# Definition:Minimally Closed Class

## Definition

Let $A$ be a class.

Let $g: A \to A$ be a mapping.

### Definition 1

$A$ is **minimally closed under $g$ with respect to $b$** if and only if:

\((1)\) | $:$ | $A$ is closed under $g$ | |||||||

\((2)\) | $:$ | There exists $b \in A$ such that no proper subclass of $A$ containing $b$ is closed under $g$. |

### Definition 2

$A$ is **minimally closed under $g$ with respect to $b$** if and only if:

\((1)\) | $:$ | $A$ is closed under $g$ | |||||||

\((2)\) | $:$ | There exists $b \in A$ such that every subclass of $A$ containing $b$ which is closed under $g$ contains all the elements of $A$. |

## Also see

- Results about
**minimally closed classes**can be found**here**.

## Linguistic Note

The term **minimally closed class** was invented by $\mathsf{Pr} \infty \mathsf{fWiki}$ in accordance with the concept of a **minimally inductive class**.

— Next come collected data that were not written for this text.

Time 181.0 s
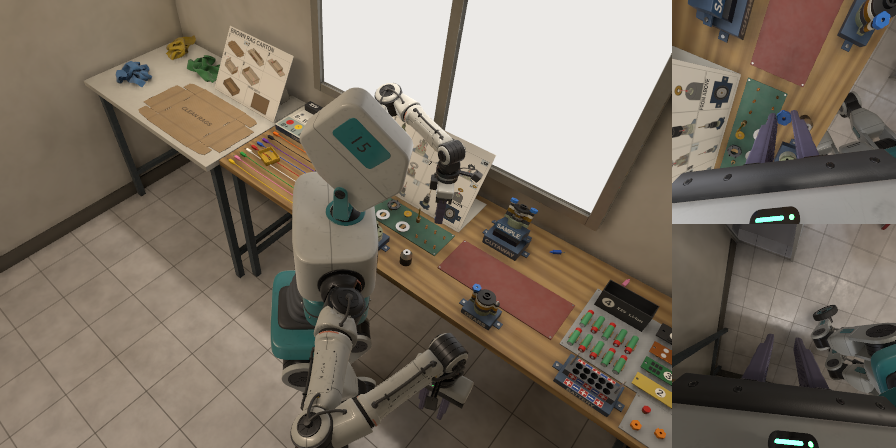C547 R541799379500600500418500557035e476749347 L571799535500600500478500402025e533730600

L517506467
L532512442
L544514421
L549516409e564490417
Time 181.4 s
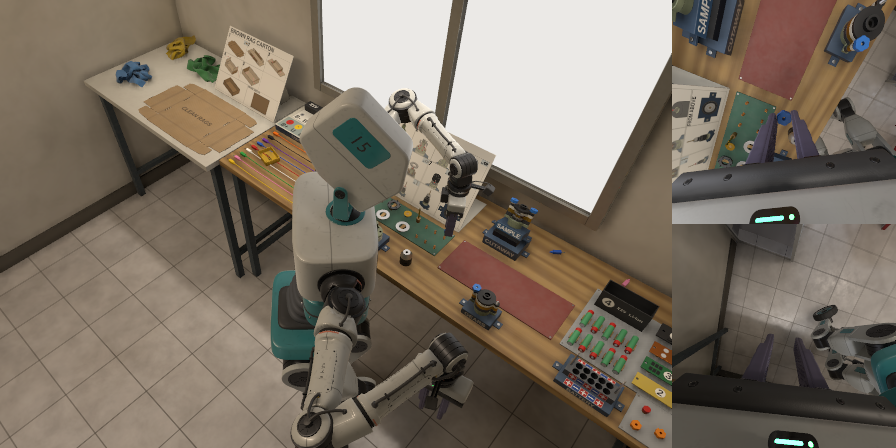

As such, it is not generally expected to be seen in this context outside $\mathsf{Pr} \infty \mathsf{fWiki}$.

Both **minimally closed class** and **minimally inductive class** are discussed in *Set Theory and the Continuum Problem, revised ed.* by Raymond M. Smullyan and Melvin Fitting of $2010$.

While the **minimally closed class** is suggested as a generalisation of the **minimally inductive class** in an optional section backed up with an exercise, it is not actually named there as such.

The name was coined in order to provide a convenient tag, as a description is unwieldy.